Researchers have claimed that unresponsive patients’ brains could be able to recognize photographs of their family and friends.
Using functional magnetic resonance imaging (fMRI), Dr. Haggai Sharon and Dr. Yotam Pasternak of Tel Aviv University’s Functional Brain Center and Sackler Faculty of Medicine and the Tel Aviv Sourasky Medical Center have shown that the brains of patients in a vegetative state emotionally react to photographs of people they know personally as though they recognize them.
To gain insight into “what it feels like to be in a vegetative state,” the researchers worked with four patients in a persistent (defined as “month-long”) or permanent (persisting for more than three months) vegetative state.

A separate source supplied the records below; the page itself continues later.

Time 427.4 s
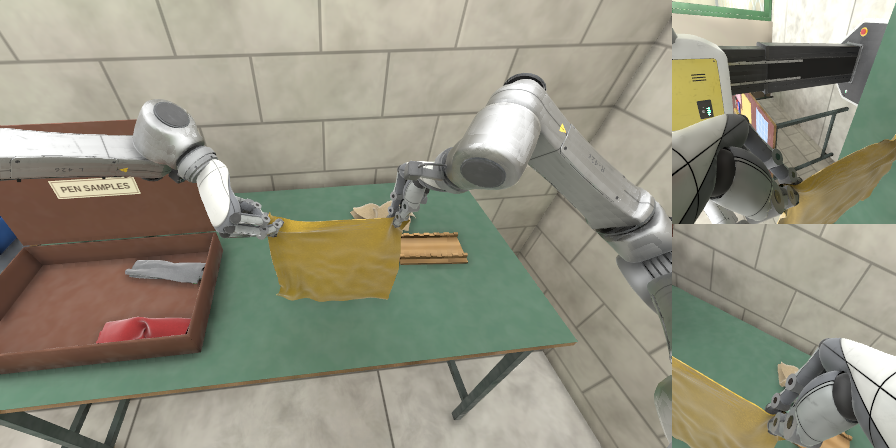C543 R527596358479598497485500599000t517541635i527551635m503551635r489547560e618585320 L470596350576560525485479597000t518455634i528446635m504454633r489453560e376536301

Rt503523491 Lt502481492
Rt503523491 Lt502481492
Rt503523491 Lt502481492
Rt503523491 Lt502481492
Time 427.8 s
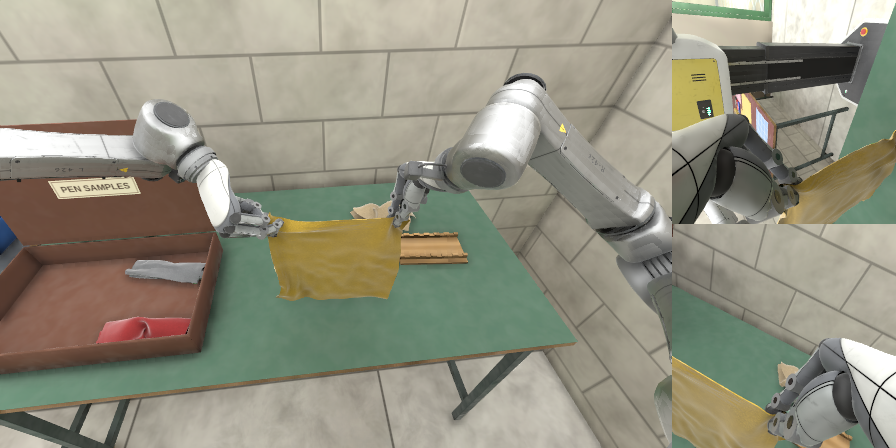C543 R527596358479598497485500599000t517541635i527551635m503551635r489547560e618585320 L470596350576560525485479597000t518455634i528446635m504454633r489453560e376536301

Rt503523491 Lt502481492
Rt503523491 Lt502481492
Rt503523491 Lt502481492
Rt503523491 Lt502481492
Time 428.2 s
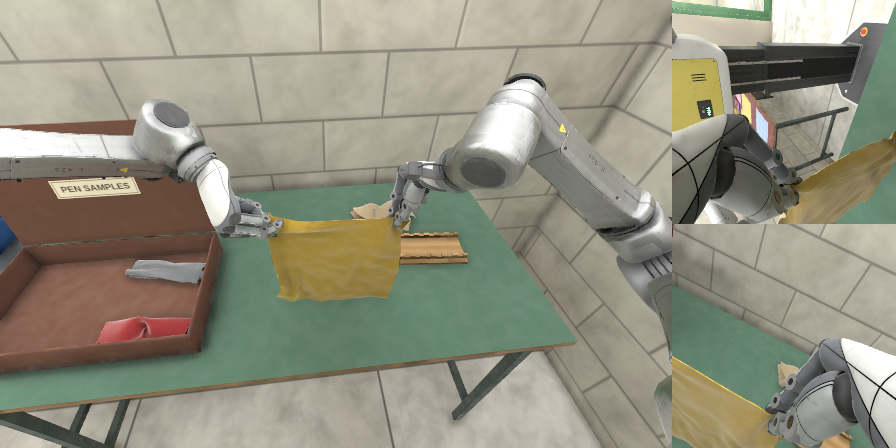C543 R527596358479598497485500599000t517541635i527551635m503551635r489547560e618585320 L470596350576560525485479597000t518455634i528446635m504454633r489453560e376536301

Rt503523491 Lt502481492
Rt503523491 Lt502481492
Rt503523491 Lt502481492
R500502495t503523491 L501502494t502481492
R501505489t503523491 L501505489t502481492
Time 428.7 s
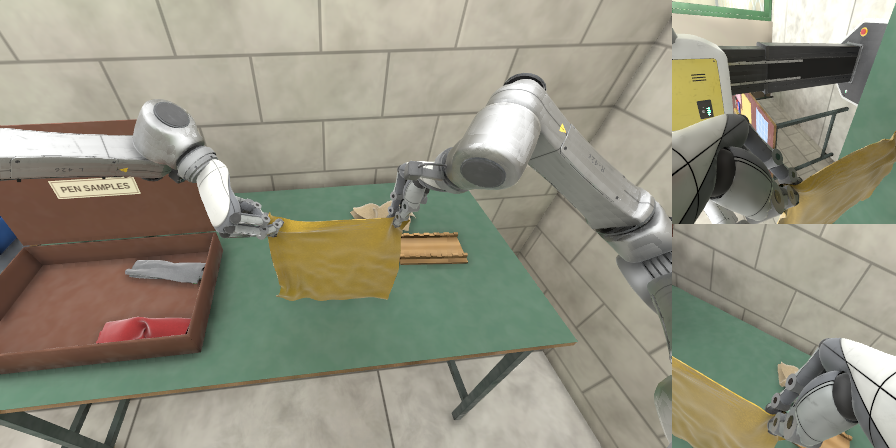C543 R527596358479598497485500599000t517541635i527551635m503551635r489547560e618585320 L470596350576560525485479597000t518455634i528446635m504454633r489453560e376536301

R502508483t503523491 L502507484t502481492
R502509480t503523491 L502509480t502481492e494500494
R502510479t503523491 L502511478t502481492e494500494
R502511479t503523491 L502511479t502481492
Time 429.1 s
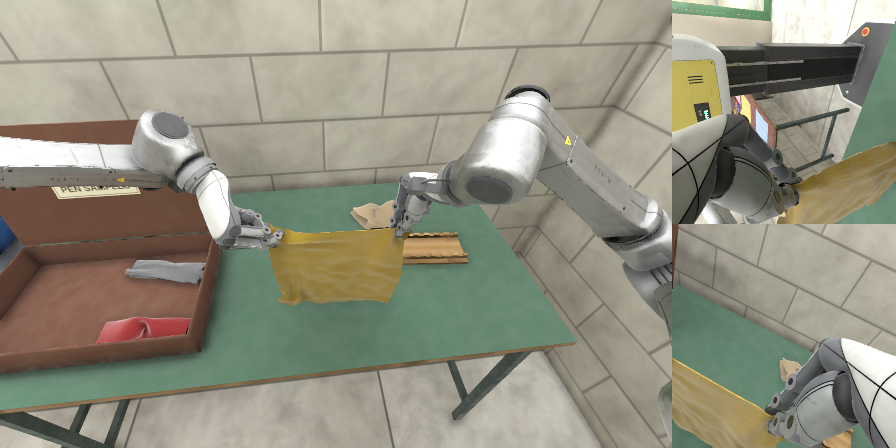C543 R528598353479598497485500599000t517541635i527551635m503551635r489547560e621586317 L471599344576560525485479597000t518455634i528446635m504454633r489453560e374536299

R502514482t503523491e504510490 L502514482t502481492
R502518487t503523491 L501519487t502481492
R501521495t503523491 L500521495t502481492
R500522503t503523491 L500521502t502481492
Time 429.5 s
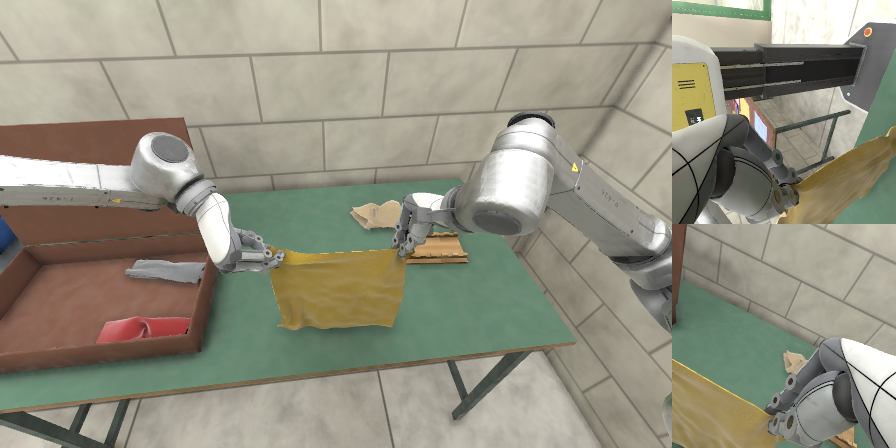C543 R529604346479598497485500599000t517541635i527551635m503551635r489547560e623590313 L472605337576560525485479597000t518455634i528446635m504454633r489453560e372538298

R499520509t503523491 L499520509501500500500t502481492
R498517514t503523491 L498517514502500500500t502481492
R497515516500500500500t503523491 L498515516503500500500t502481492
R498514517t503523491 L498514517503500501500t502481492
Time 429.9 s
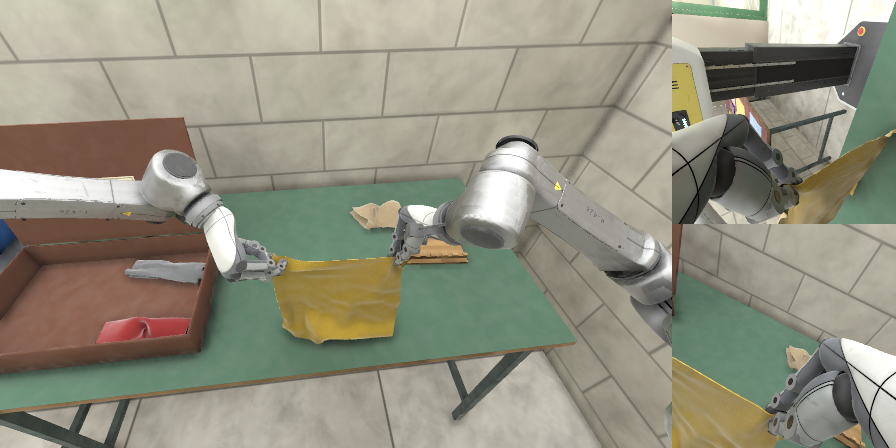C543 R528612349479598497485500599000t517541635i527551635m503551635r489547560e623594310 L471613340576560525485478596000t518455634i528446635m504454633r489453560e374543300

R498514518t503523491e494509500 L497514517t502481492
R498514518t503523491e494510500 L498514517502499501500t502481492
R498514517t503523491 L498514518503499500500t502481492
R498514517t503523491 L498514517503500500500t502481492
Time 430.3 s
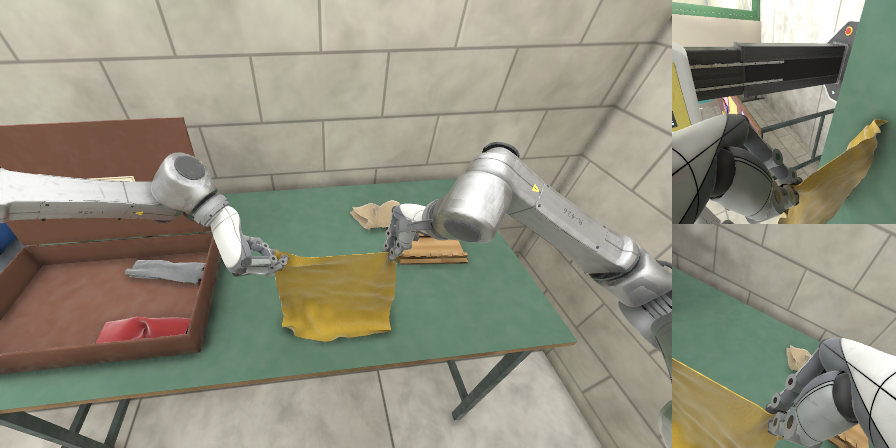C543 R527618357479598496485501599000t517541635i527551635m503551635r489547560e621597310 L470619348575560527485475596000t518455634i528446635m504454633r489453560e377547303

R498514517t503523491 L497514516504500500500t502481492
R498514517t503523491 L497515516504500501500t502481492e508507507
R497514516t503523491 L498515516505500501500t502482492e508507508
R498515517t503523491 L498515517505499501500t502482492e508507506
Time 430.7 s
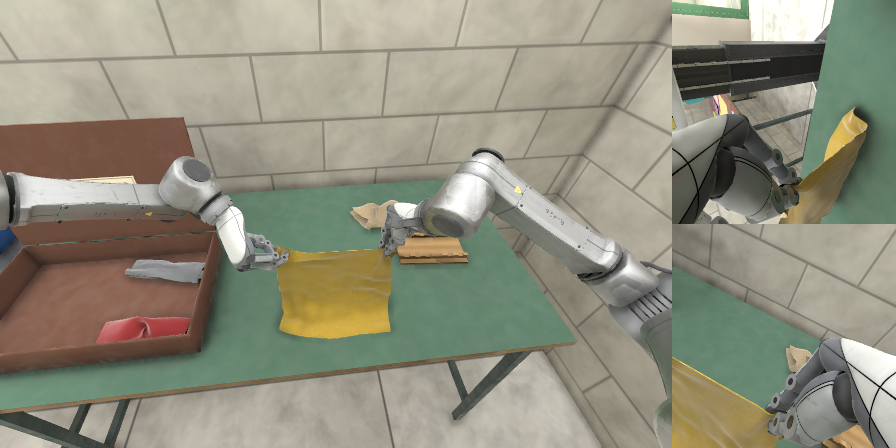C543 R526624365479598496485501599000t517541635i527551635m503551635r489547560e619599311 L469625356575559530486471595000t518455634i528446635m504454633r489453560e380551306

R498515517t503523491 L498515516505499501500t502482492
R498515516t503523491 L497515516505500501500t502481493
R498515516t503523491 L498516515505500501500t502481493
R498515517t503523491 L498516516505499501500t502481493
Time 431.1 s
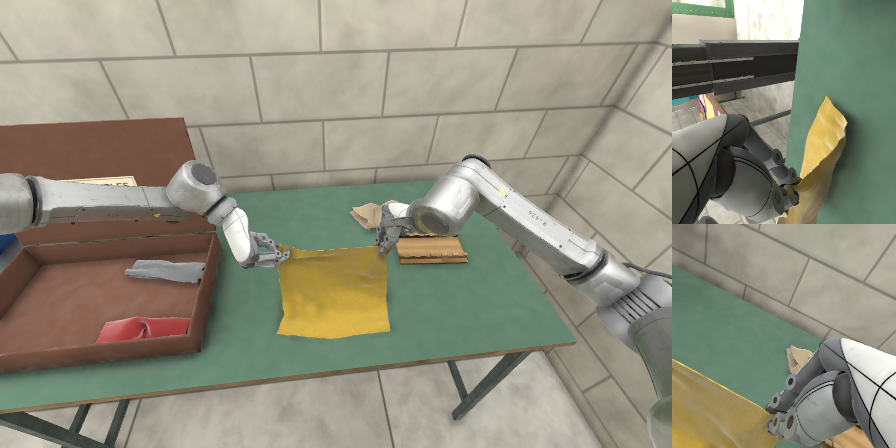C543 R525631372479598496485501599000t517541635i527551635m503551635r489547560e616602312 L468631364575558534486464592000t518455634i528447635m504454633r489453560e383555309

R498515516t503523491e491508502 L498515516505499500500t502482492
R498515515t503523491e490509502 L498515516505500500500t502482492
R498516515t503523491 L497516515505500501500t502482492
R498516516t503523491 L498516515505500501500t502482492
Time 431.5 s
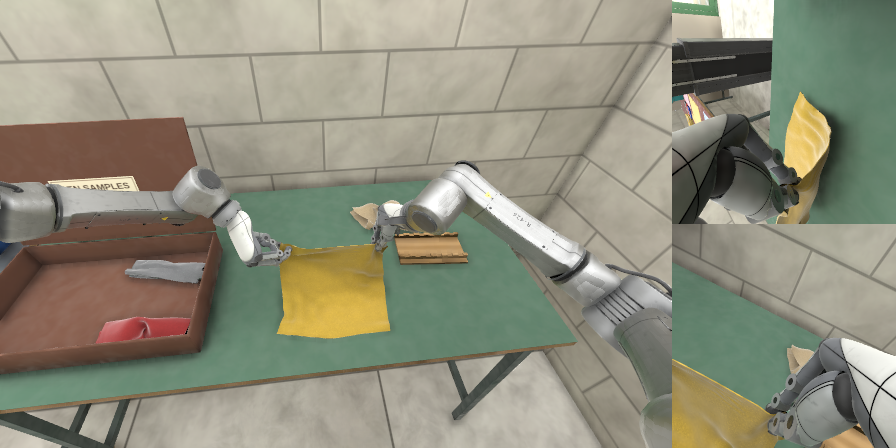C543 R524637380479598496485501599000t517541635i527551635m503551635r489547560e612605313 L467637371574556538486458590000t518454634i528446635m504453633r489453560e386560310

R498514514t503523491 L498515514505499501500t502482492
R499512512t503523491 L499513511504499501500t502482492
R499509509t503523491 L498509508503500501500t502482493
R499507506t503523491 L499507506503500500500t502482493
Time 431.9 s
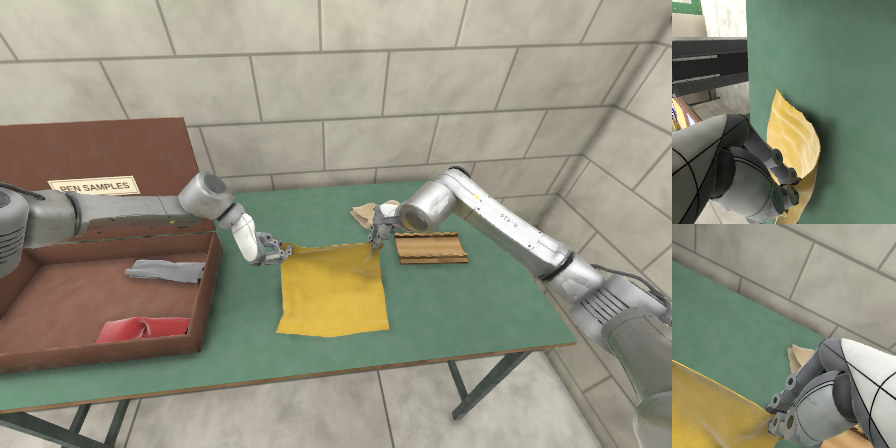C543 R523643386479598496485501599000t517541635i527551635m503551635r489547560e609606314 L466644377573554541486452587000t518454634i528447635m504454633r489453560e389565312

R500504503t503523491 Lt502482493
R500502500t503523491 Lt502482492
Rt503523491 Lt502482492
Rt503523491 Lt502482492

They showed them photographs of people they did and did not personally know, then gauged the patients’ reactions using fMRI, which measures blood flow in the brain to detect areas of neurological activity in real time.
In response to all the photographs, a region specific to facial recognition was activated in the patients’ brains, indicating that their brains had correctly identified that they were looking at faces.
But in response to the photographs of close family members and friends, brain regions involved in emotional significance and autobiographical information were also activated in the patients’ brains.
In other words, the patients reacted with activations of brain centers involved in processing emotion, as though they knew the people in the photographs. The results suggest patients in a vegetative state can register and categorize complex visual information and connect it to memories – a groundbreaking finding.